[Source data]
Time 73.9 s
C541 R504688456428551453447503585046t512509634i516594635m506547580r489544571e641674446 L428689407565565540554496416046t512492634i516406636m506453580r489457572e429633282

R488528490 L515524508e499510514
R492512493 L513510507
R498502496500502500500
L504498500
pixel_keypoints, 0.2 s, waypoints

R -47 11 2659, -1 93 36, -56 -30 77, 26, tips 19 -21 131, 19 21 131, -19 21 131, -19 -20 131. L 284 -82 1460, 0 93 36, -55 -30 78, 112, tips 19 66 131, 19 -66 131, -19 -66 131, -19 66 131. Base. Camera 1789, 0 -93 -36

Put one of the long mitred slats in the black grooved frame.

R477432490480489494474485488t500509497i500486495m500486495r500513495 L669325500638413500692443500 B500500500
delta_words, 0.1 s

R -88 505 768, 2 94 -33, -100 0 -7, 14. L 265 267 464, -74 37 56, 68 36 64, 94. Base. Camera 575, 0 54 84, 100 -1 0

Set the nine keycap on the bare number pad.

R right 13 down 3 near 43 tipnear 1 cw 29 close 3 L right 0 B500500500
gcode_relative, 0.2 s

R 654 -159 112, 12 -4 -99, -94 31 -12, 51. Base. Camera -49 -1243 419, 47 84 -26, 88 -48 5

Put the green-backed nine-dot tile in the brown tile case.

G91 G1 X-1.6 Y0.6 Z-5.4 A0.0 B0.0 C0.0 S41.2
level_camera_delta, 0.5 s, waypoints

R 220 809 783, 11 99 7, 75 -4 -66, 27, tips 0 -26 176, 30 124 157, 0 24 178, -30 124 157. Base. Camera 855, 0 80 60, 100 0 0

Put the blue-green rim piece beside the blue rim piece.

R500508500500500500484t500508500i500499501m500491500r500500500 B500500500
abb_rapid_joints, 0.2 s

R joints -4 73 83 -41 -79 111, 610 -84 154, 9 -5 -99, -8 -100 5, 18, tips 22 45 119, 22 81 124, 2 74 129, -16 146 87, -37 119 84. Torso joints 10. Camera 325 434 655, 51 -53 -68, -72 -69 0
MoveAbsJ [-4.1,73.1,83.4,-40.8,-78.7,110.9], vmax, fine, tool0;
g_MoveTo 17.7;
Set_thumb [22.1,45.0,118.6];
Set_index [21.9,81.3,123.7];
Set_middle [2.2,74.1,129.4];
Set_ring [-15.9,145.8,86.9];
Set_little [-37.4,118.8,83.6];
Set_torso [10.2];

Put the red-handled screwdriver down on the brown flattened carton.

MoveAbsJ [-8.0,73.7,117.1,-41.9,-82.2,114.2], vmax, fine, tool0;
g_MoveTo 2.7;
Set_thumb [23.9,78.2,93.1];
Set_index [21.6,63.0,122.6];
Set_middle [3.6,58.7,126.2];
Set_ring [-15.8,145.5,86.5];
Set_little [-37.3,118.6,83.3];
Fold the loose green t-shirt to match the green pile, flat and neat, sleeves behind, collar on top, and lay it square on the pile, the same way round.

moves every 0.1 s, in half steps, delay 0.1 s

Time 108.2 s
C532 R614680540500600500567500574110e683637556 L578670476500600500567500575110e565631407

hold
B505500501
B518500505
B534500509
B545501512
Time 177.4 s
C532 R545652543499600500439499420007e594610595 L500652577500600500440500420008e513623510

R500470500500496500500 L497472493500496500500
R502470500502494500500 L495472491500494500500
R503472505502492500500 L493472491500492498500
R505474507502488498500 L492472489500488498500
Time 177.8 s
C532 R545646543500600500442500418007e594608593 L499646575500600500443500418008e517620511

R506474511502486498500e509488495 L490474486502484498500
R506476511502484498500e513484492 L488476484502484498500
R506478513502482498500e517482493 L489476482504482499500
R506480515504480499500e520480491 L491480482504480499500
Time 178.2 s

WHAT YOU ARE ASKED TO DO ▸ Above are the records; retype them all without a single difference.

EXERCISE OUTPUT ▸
Time 73.9 s
C541 R504688456428551453447503585046t512509634i516594635m506547580r489544571e641674446 L428689407565565540554496416046t512492634i516406636m506453580r489457572e429633282

R488528490 L515524508e499510514
R492512493 L513510507
R498502496500502500500
L504498500
pixel_keypoints, 0.2 s, waypoints

R -47 11 2659, -1 93 36, -56 -30 77, 26, tips 19 -21 131, 19 21 131, -19 21 131, -19 -20 131. L 284 -82 1460, 0 93 36, -55 -30 78, 112, tips 19 66 131, 19 -66 131, -19 -66 131, -19 66 131. Base. Camera 1789, 0 -93 -36

Put one of the long mitred slats in the black grooved frame.

R477432490480489494474485488t500509497i500486495m500486495r500513495 L669325500638413500692443500 B500500500
delta_words, 0.1 s

R -88 505 768, 2 94 -33, -100 0 -7, 14. L 265 267 464, -74 37 56, 68 36 64, 94. Base. Camera 575, 0 54 84, 100 -1 0

Set the nine keycap on the bare number pad.

R right 13 down 3 near 43 tipnear 1 cw 29 close 3 L right 0 B500500500
gcode_relative, 0.2 s

R 654 -159 112, 12 -4 -99, -94 31 -12, 51. Base. Camera -49 -1243 419, 47 84 -26, 88 -48 5

Put the green-backed nine-dot tile in the brown tile case.

G91 G1 X-1.6 Y0.6 Z-5.4 A0.0 B0.0 C0.0 S41.2
level_camera_delta, 0.5 s, waypoints

R 220 809 783, 11 99 7, 75 -4 -66, 27, tips 0 -26 176, 30 124 157, 0 24 178, -30 124 157. Base. Camera 855, 0 80 60, 100 0 0

Put the blue-green rim piece beside the blue rim piece.

R500508500500500500484t500508500i500499501m500491500r500500500 B500500500
abb_rapid_joints, 0.2 s

R joints -4 73 83 -41 -79 111, 610 -84 154, 9 -5 -99, -8 -100 5, 18, tips 22 45 119, 22 81 124, 2 74 129, -16 146 87, -37 119 84. Torso joints 10. Camera 325 434 655, 51 -53 -68, -72 -69 0
MoveAbsJ [-4.1,73.1,83.4,-40.8,-78.7,110.9], vmax, fine, tool0;
g_MoveTo 17.7;
Set_thumb [22.1,45.0,118.6];
Set_index [21.9,81.3,123.7];
Set_middle [2.2,74.1,129.4];
Set_ring [-15.9,145.8,86.9];
Set_little [-37.4,118.8,83.6];
Set_torso [10.2];

Put the red-handled screwdriver down on the brown flattened carton.

MoveAbsJ [-8.0,73.7,117.1,-41.9,-82.2,114.2], vmax, fine, tool0;
g_MoveTo 2.7;
Set_thumb [23.9,78.2,93.1];
Set_index [21.6,63.0,122.6];
Set_middle [3.6,58.7,126.2];
Set_ring [-15.8,145.5,86.5];
Set_little [-37.3,118.6,83.3];
Fold the loose green t-shirt to match the green pile, flat and neat, sleeves behind, collar on top, and lay it square on the pile, the same way round.

moves every 0.1 s, in half steps, delay 0.1 s

Time 108.2 s
C532 R614680540500600500567500574110e683637556 L578670476500600500567500575110e565631407

hold
B505500501
B518500505
B534500509
B545501512
Time 177.4 s
C532 R545652543499600500439499420007e594610595 L500652577500600500440500420008e513623510

R500470500500496500500 L497472493500496500500
R502470500502494500500 L495472491500494500500
R503472505502492500500 L493472491500492498500
R505474507502488498500 L492472489500488498500
Time 177.8 s
C532 R545646543500600500442500418007e594608593 L499646575500600500443500418008e517620511

R506474511502486498500e509488495 L490474486502484498500
R506476511502484498500e513484492 L488476484502484498500
R506478513502482498500e517482493 L489476482504482499500
R506480515504480499500e520480491 L491480482504480499500
Time 178.2 s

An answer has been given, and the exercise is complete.